Cloudflare launches a defense against AI bots

Image Credit: Freepik

Owners now have the ability to prevent downloading, crawling, and artificial intelligence (AI) bots from taking content from websites and using it to train large language models (LLMs) to duplicate it without approval.

Website owners can disable the bots used for data scraping and model training by modifying their site’s robots.txt file, which instructs bots on which pages to visit on a website. This is possible with some AI providers, such as Google, OpenAI, and Apple. However, certain AI scrapers disregard this, as Cloudflare notes in an article introducing its bot-combating technology.

In its own blog, the company states that “customers don’t want AI bots visiting their websites, and especially those that do so dishonestly.” We worry that certain AI firms that want to get around content restrictions will keep changing to avoid being identified as bots.

Thus, Cloudflare improved automatic bot detection models by analyzing AI bot and crawler traffic in an effort to solve the issue. Among other things, the models take into account the possibility that an AI bot is attempting to blend in with the appearance and actions of a web browser in an attempt to avoid being detected.

Cloudflare Launches a solution to combat AI bots

To prevent bots from scraping websites for data used to train AI models, Cloudflare provides a free solution. The widely traded cloud service provider Cloudflare has developed a new, free tool to prevent bots from collecting data from websites hosted on its network for the purpose of creating artificial intelligence (AI) models.

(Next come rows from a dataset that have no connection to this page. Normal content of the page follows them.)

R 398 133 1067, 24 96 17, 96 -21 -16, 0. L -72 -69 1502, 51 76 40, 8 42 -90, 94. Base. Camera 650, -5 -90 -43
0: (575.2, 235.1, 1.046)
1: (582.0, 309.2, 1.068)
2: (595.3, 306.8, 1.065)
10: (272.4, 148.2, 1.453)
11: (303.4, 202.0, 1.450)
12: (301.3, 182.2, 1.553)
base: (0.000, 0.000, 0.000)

According to Cloudflare, “bad actors typically use tools and frameworks that we are able to fingerprint when they attempt to crawl websites at scale.” “Our models [are] able to appropriately flag traffic from evasive AI bots as bots based on these signals.”

In addition to stating that it will keep manually adding AI bots to its blacklist over time, Cloudflare has set up a form for hosts to report suspected AI bots and crawlers.

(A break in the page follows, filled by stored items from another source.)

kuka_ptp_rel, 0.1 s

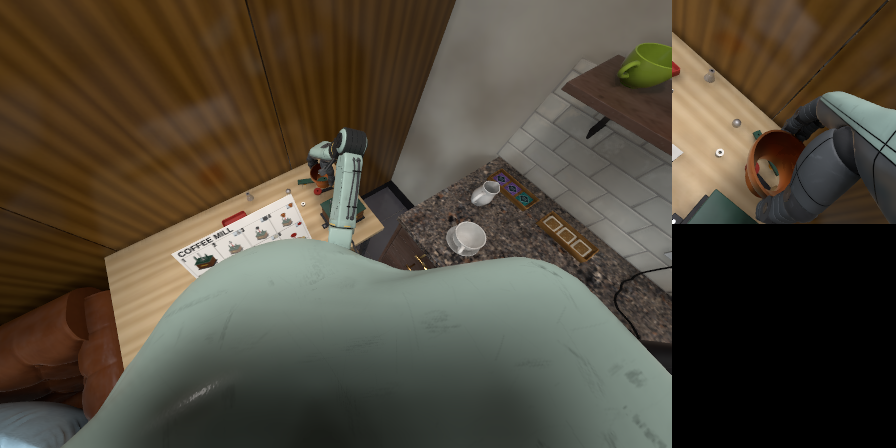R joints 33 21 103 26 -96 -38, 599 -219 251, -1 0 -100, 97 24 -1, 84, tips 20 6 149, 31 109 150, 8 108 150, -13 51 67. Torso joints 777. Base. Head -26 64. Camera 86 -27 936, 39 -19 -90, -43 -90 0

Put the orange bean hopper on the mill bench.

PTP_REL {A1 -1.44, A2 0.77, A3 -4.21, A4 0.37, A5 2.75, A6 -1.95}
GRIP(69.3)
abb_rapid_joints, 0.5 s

As the demand for model training data increases due to the surge in generative AI, the issue of AI bots has become more apparent.

Cloudflare Increasing Security Risk with AI Bots

Data for training is becoming more and more necessary as generative AI becomes more prevalent. Several websites block AI scrapers and crawlers out of concern that AI merchants will utilize their content without authorization or payment. 26% of the top 1,000 websites and more than 600 news publishers have disabled OpenAI’s bot, according to research.

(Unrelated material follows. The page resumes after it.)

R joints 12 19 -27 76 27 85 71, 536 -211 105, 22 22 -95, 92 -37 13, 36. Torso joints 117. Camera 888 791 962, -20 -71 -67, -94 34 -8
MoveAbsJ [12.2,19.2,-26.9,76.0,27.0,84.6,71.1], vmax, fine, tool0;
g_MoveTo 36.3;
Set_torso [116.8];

Not all blocking is trustworthy. It has been alleged that certain manufacturers circumvent regulations regarding AI bot exclusion in order to get an advantage. Although OpenAI and Anthropic have broken robots.txt rules, Perplexity has been accused of posing as actual website visitors in order to scrape content.

Cloudflare’s tools might be useful if they can find hidden AI bots. They don’t, however, address the more significant problem of publishers losing out on referral traffic from AI resources like Google’s AI Overviews, which omit websites that block particular AI crawlers.

How does Cloudflare function?

We were able to transform customer inquiries into GraphQL filters by utilizing one of the large language models (LLMs) that were available off-the-shelf on the platform, thanks to Cloudflare’s potent Workers AI global network inference engine. by imparting knowledge about the available filters on our Security Analytics GraphQL dataset to an AI model.

Then, we can make queries to our GraphQL APIs, obtain the necessary data, and create a data visualization to respond to the customer’s inquiry by applying the filters that the AI model has provided.

Using this method, we can simply query consumer data while protecting the privacy of any security analytics data and preventing the AI model from seeing it. By doing this, you can be confident that the model won’t ever be trained using your queries. Your searches and the information they yield remain on Cloudflare’s network at all times since Workers AI runs a local instance of the LLM on Cloudflare’s network.

Prospective Progression

We intend to quickly expand the Security Analytics AI Assistant’s capabilities, even if we are still in the early phases of development. If at first we are unable to fulfill some of your demands, please do not be alarmed. For any fields that are currently filterable, we can allow basic queries like “show me” or “compare” at launch, which may be plotted in a time series chart. To test the function and see what else you can do with it, we are thrilled to give the beta version of AI Advisor to all professional and enterprise customers. We understand that there are a lot of applications that we haven’t even considered. We are interested in knowing what you think is valuable and what you would prefer to see included in the future, so please share your thoughts with us. In future iterations, you’ll be able to pose queries like “Did I suffer any malicious activity recently?” and have Artificial Intelligence (AI) produce WAF guidelines for you to implement in order to mitigate them.